Demo 0: Example and usage¶

In order to make things simple the following rules have been followed during development:

deel-lip follows the keras package structure.
All elements (layers, activations, initializers, ...) are compatible with standard the keras elements.
When a k-Lipschitz layer overrides a standard keras layer, it uses the same interface and the same parameters. The only difference is a new parameter to control the Lipschitz constant of a layer.

Which layers are safe to use?¶

The following table indicates which layers are safe to use in a Lipshitz network, and which are not.

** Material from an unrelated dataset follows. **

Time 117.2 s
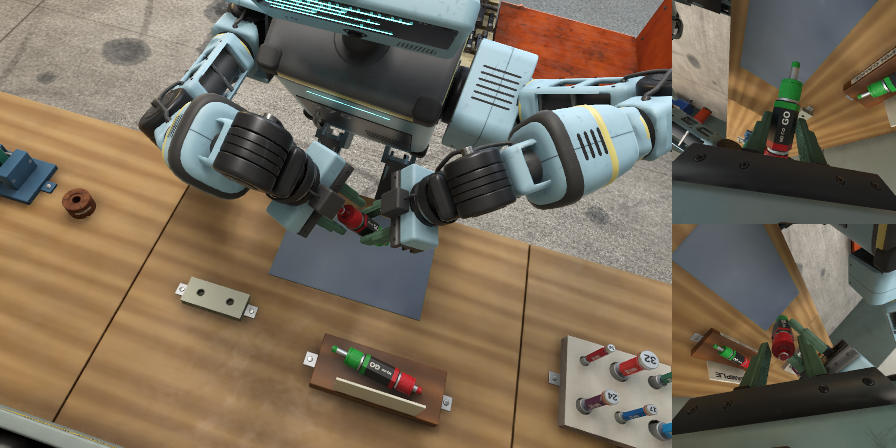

layer	1-lip?	deel-lip equivalent	comments
`Dense`	no	`SpectralDense` `FrobeniusDense`	`SpectralDense` and `FrobeniusDense` are similar when there is a single output.
`Conv2D`	no	`SpectralConv2D` `FrobeniusConv2D`	`SpectralConv2D` also implements Björck normalization.
`MaxPooling` `GlobalMaxPooling`	yes	n/a
`AveragePooling2D` `GlobalAveragePooling2D`	no	`ScaledAveragePooling2D` `ScaledGlobalAveragePooling2D`	The lipschitz constant is bounded by `sqrt(pool_h * pool_h)`.
`Flatten`	yes	n/a
`Dropout`	no	None	The lipschitz constant is bounded by the dropout factor.
`BatchNormalization`	no	None	We suspect that layer normalization already limits internal covariate shift.

Design tips¶

Designing lipschitz networks requires a careful design in order to avoid vanishing/exploding gradient problems.

Choosing pooling layers:

layer	advantages	disadvantages
`ScaledAveragePooling2D` and `MaxPooling2D`	very similar to original implementation (just add a scaling factor for avg).	not norm preserving nor gradient norm preserving.
`InvertibleDownSampling`	norm preserving and gradient norm preserving.	increases the number of channels (and the number of parameters of the next layer).
`ScaledL2NormPooling2D` (sqrt(avgpool(x2)))	norm preserving.	lower numerical stability of the gradient when inputs are close to zero.

Choosing activations:

layer	advantages	disadvantages
`ReLU`		create a strong vanishing gradient effect. If you manage to learn with it, please call 911.
`MaxMin` (stack([ReLU(x), ReLU(-x)]))	have similar properties to ReLU, but is norm and gradient norm preserving	double the number of outputs
`GroupSort`	Input and GradientNorm preserving. Also limit the need of biases (as it is shift invariant).	more computationally expensive, (when its parameter n is large)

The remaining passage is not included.